Nowadays, most people prefer hardwood stairs. A lot of the durability and resilience can be attributed to this standard wood since many different types are available for you to choose from. Which means there will always be a perfect match. In this article discover what kind of sander do I need to sand stairs on your next home improvement project.
Plus with color options, such as an array of stain colors from light browns all-the way up through deep reds; these staircases have been designed so that every homeowner has their ideal choice.
Most homeowners want something more customized than just some generic white risers against black railings around each newel post.
There really isn’t anything special about sanding those old stairs. You may want to sand down these beautiful pieces in order make them more appealing, but an upright floor sander isn’t possible due to access limitations.

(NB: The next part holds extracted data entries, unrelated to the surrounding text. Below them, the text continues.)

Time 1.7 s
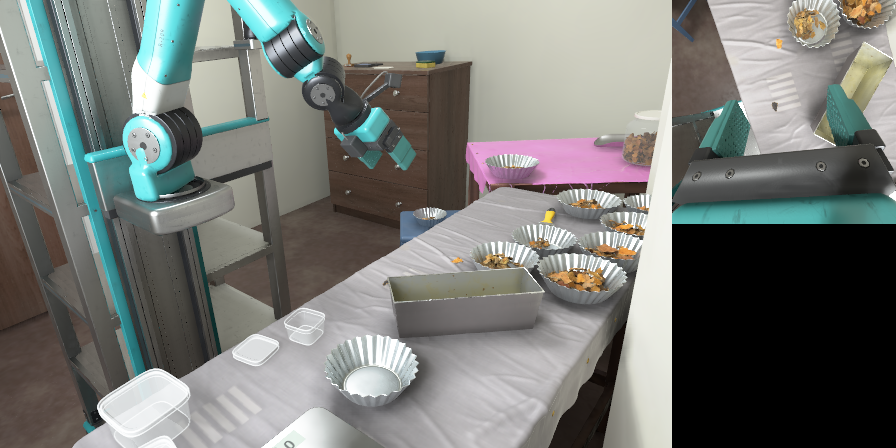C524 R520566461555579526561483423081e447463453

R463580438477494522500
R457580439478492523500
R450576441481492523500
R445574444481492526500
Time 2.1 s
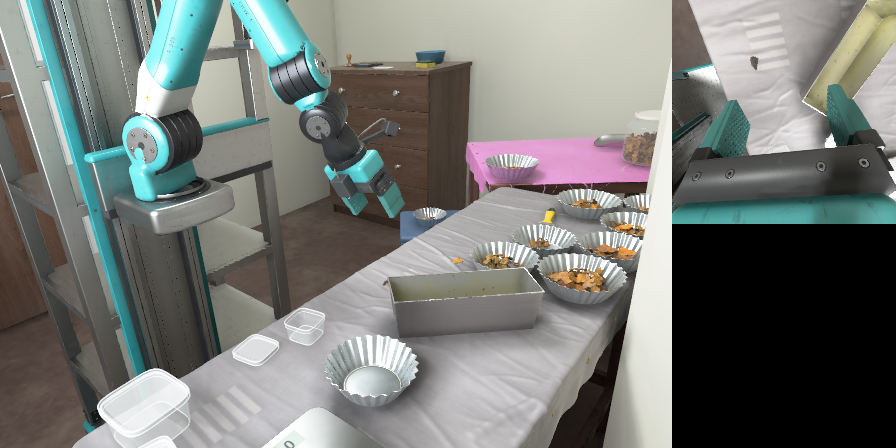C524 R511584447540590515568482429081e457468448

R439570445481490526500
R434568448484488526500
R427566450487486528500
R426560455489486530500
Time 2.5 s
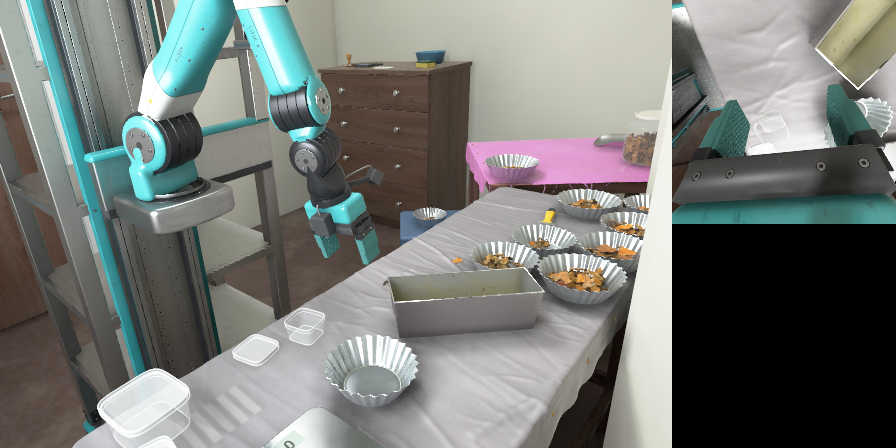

The hand-held random orbital power sander is the best choice for removing wood on stairs because it minimizes cross-grain sanding scratches. A flat spin disk revolves while you hold onto an upright handle, which makes circular revolution motions when turned on.
You can use a palm sander on your hardwood stairs to achieve a nice surface for finishing. The rapid circular vibrations from this tool will smooth out any rough edges while achieving uniformity across all steps. Smoothing the rough edges help to reduce risk of cracks occurring during wear-and-tear over time.
One of the best tools to have in your arsenal for stain removal is a manual sanding sponge.
These flexible sponges feature an outer coating that’s designed specifically with different grits, and some come equipped with angled ends which allow you extra reach when working around tight spaces or getting into corners easily.
You may also use a small contour sander with a triangular sanding pad, although it won’t reach some tight spots as well as a sponge sander will.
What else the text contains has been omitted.